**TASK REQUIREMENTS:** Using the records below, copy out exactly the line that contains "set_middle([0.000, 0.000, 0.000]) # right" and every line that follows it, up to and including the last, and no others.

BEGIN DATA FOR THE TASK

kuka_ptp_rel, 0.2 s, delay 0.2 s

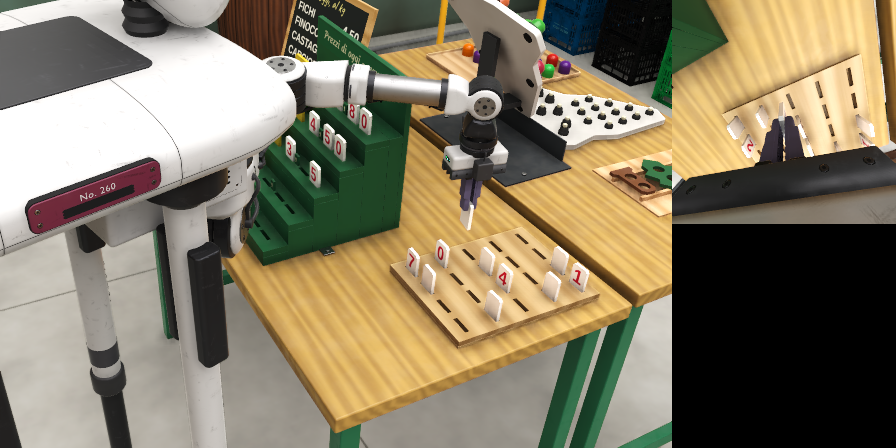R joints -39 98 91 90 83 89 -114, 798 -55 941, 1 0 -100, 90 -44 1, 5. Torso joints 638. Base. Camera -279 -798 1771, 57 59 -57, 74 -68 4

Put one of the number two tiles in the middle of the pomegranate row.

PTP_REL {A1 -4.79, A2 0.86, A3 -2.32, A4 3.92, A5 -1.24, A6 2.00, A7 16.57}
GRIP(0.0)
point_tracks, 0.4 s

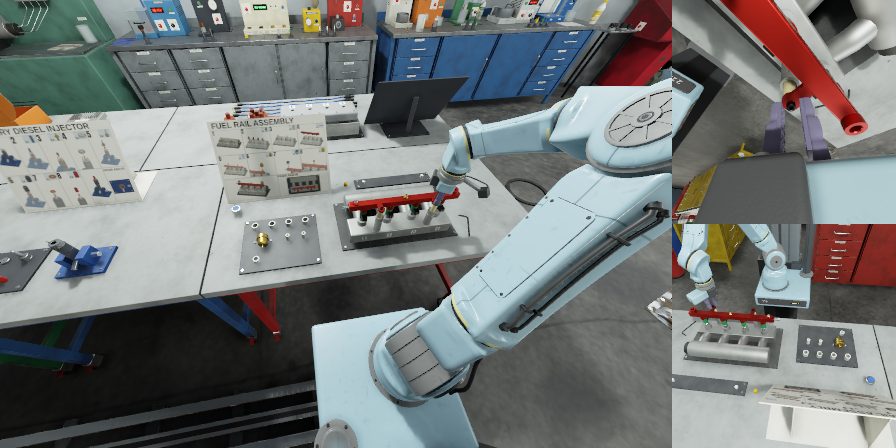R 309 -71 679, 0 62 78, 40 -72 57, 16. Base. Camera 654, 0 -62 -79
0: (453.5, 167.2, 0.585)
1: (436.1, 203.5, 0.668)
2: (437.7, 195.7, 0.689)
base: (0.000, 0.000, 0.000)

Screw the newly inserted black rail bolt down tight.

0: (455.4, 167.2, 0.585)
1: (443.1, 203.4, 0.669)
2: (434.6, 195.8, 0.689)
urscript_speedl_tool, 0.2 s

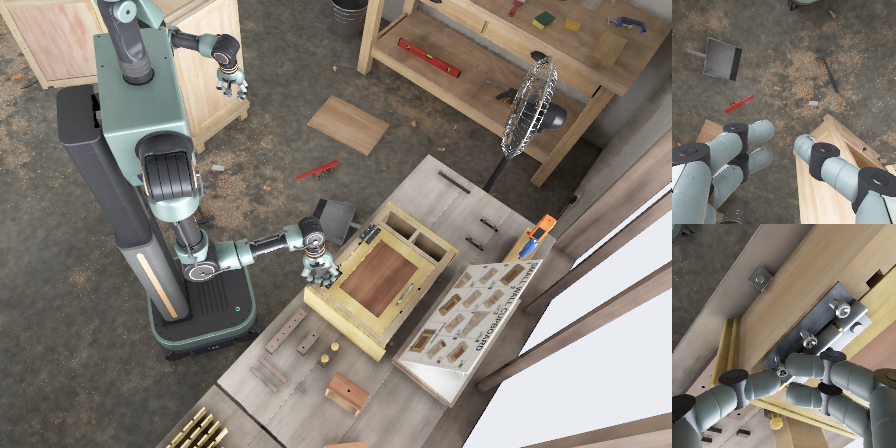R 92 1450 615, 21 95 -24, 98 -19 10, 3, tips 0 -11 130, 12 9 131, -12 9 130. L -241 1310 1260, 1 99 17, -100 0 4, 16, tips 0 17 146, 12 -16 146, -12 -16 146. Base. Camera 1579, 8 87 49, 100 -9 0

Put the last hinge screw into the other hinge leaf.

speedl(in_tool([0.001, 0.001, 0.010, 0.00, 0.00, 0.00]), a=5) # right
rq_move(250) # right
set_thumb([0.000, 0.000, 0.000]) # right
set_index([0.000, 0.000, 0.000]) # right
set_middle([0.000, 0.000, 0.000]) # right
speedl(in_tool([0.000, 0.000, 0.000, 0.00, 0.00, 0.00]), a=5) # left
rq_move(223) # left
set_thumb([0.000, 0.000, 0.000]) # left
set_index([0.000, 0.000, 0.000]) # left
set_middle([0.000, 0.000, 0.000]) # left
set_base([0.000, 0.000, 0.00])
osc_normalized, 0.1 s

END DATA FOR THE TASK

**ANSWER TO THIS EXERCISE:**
set_middle([0.000, 0.000, 0.000]) # right
speedl(in_tool([0.000, 0.000, 0.000, 0.00, 0.00, 0.00]), a=5) # left
rq_move(223) # left
set_thumb([0.000, 0.000, 0.000]) # left
set_index([0.000, 0.000, 0.000]) # left
set_middle([0.000, 0.000, 0.000]) # left
set_base([0.000, 0.000, 0.00])
osc_normalized, 0.1 s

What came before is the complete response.